THE INVERTED-L ANTENNA (Inv-L)
Most people have probably heard of the Inverted-L antenna before. As stated on the previous page, it consists of both vertically polarized radiation and horizontally polarized radiation. How much radiation of each type depends on the shape of the Inv-L. There are 3 possibilities, shown on Fig.1-3 below.

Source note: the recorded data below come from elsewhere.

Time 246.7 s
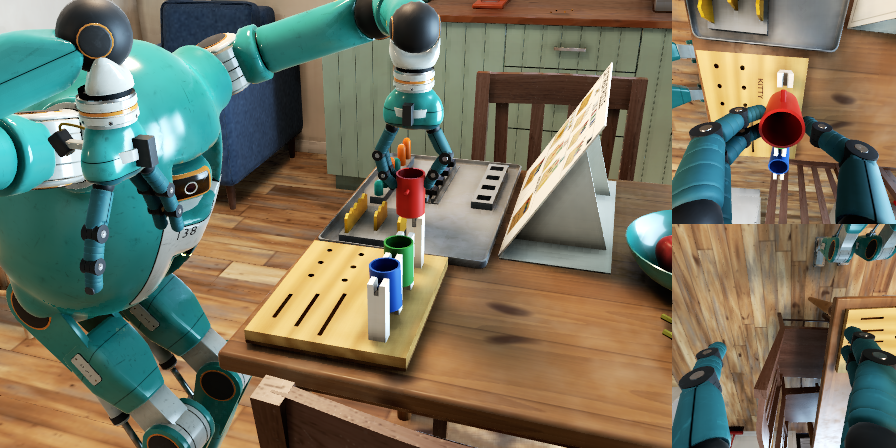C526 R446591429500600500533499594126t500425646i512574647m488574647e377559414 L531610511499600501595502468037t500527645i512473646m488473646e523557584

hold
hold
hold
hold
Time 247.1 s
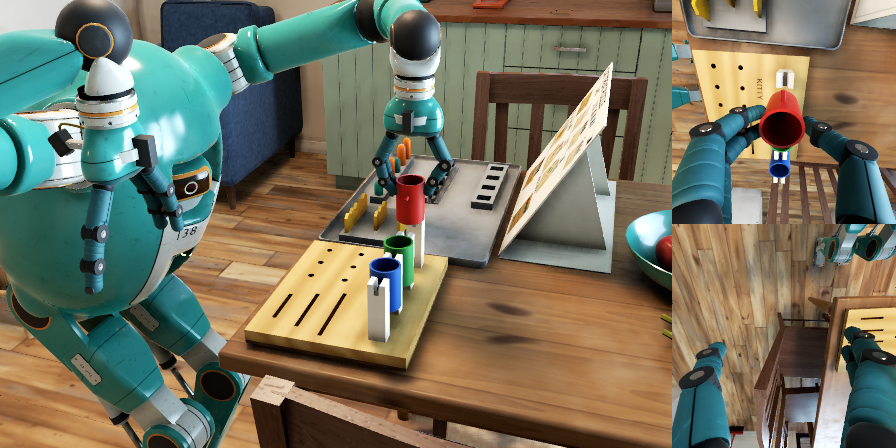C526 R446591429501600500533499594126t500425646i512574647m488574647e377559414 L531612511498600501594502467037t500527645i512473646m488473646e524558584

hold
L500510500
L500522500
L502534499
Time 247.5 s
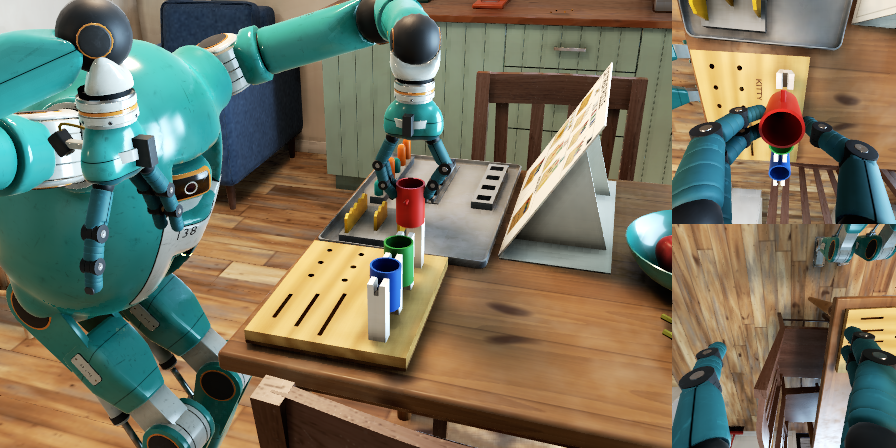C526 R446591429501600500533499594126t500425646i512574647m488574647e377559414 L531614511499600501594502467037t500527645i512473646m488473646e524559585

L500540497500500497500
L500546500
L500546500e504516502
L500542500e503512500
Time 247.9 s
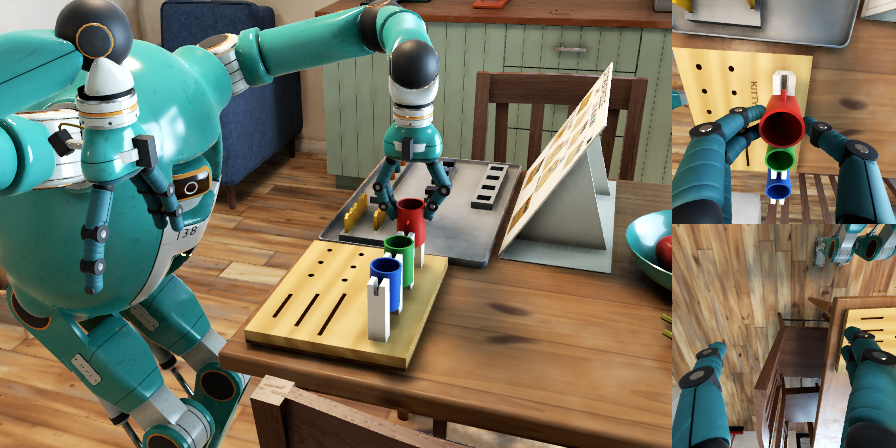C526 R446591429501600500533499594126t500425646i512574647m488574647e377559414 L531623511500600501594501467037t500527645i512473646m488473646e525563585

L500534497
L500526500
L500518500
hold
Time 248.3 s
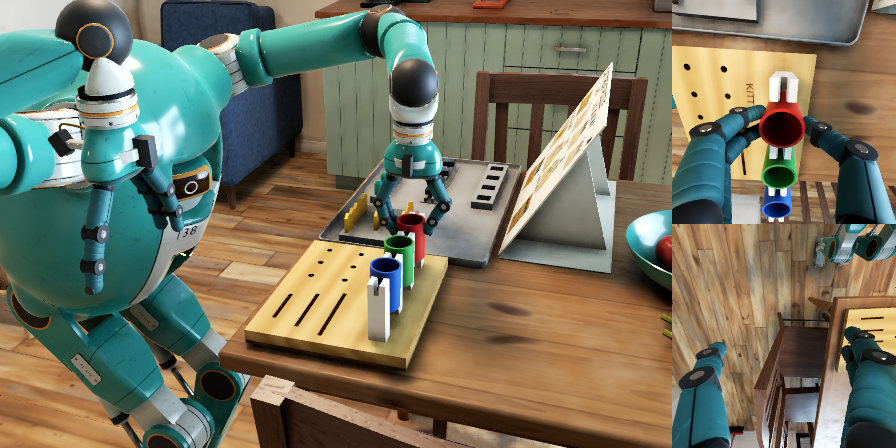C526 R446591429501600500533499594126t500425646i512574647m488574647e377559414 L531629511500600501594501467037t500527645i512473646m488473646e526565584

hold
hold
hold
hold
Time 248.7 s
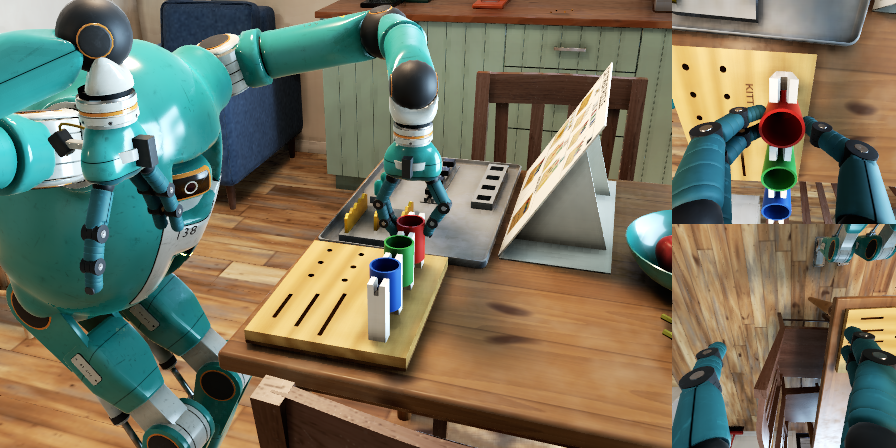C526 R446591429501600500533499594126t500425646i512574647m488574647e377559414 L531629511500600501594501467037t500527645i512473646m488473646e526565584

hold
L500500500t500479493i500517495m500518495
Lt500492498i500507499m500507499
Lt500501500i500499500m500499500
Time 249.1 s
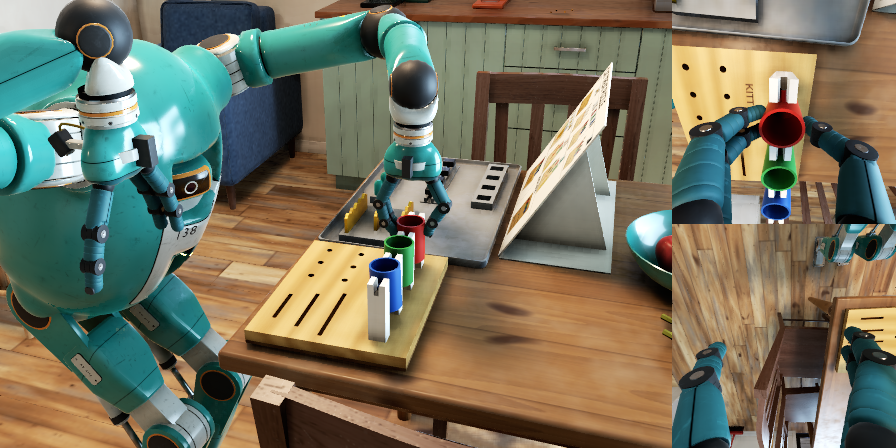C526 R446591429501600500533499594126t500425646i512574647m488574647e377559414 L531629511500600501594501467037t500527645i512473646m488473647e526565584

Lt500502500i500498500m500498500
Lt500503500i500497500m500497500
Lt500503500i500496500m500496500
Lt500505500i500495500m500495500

In Fig-1, when we make the vertical segment longer and the horizontal segment shorter, vertically polarized radiation increases and horizontally polarized radiation decreases.
In Fig-3, when we make the vertical segment shorter and the horizontal segment longer, vertically polarized radiation decreases and horizontally polarized radiation increases.
A Simplified Explanation about Efficiency:
There are 3 components we must consider:
- Radiation Resistance
- Ground Resistance
- D.C. Resistance in the Radiator
RADIATION RESISTANCE (RR) is that part of the electrical resistance at the antenna's feedpoint that is caused by the emission of radio waves from the antenna. In other words, this is a good resistance.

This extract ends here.